There should be a ban on drinking

0 ( +0 / -0 )

@Kristianna-it is a well known fact that dancing unto the Lord is not considered a sin. It is also a known fact that judge and be judged is also a Bible truth.But most importantly where in the world does it say in the Bible "we" protect children by as a community setting a law to restrict ANYTHING?????? You're ability to remember the spare the rod spoil the child proverb fails to mention that that is talking to parents in their parenting!!!! Not all society on how to raise a commune. Parents would show their children appropriate dancing, parents would show their children how much to drink, parents would show their children that if you start down a road of drugs that we are all sinners and we can be forgiven with a u-turn. PARENTS. Not some NAZI ideal. Not some INTELLECTUAL ideal. Just family moving with the times. So Kristianna and Moondog, before you go setting up a bad example of Christians, it is well known also that other religions can be just as pig-headed about dancing-albiet the first Christians that came to Japan after the war were rather conservative, even most Christians nowadays would acknowledge that, but to say that Christians are the only ones that would be strict about dancing, (well just goes to proove that you havent even seen Footloose) is false. I would even suggest that it is purposefully misleading. Havent you even questioned whether the Bible is true? Researched anything? Not realizing that other religions are a lot more restrictive of dancing I would suggest that you arent even Christian. But this law being updated is good. Who would have even guessed that such a law existed with all the dancing, dancing classes etc going on. But perhaps that is the purpose of articles such as this; to phish comments. And to me that is almost as pathetic as some of the comments here.

1 ( +1 / -0 )

Dance license? That's as stupid a law as prohibition.

0 ( +0 / -0 )

This is a law that was put in place under the allied occupation of Japan.

0 ( +0 / -0 )

Ok robots lets dance don't walk i stead just waltz the night away

0 ( +0 / -0 )

Just a few Days ago i spoke about this Law with a Friend, i told him that there are no Dancing Clubs left in Tokyo and she could not believe it!

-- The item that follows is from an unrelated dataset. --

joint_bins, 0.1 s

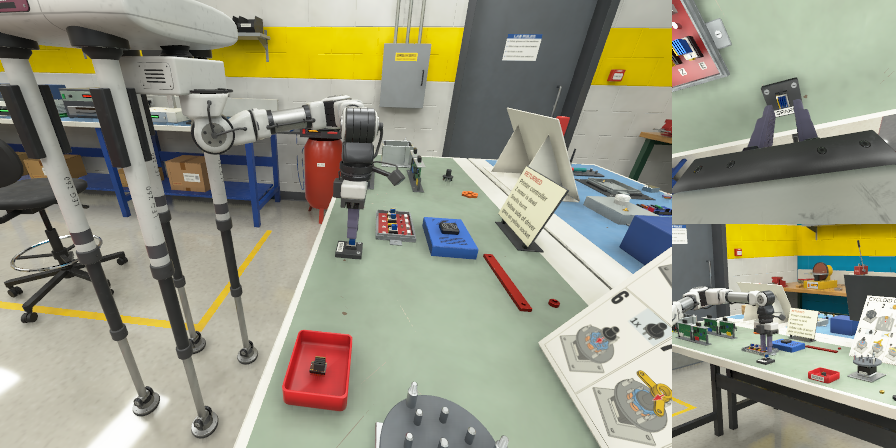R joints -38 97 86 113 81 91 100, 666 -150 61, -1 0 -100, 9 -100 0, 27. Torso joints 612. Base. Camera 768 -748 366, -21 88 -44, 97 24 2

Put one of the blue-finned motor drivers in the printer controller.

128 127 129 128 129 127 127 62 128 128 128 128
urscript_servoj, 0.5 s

Think about the coming Olympics and no Dancing allowed, Rofl!

But i need to agree, many People i know who love to Dance are at least a bit "Strange" and i love strange People!

Do Abe is dancing too? After Curfew?

0 ( +1 / -1 )

Disco's were popular in the late 80s and early nineties bubble and places like the "Crazy Cock" and "Happy Cock" and "Off Broadway" were popular in Fukuoka in the 1990s. I guess that they were illegal. I wonder if they are still going, or whether the Japanese have stopped dancing.

0 ( +0 / -0 )

people overestimate the subject...and spucky thats utter bullshit,Tokyo has more than enough clubs this law only affects small clubs and they never touched proper dance music places in tokyo so not sure what all the fuss is about.

1 ( +1 / -0 )

Wow, never knew that Japan was like that small town in "Footloose".

-1 ( +0 / -1 )

Japan is not a small town, the law has been there to target cabarets and only applies to places that don't have large dedicated dance floor , it was used only lately and very seldom to extort police pressure ( probably ), that said with public pressure that misfired and now that law being edited to the current era.

It gets ridiculous attention abroad because of sensational media outlets like RA that strive on AD space... There is tons of good clubs in Japan and quite a few good ones in Tokyo.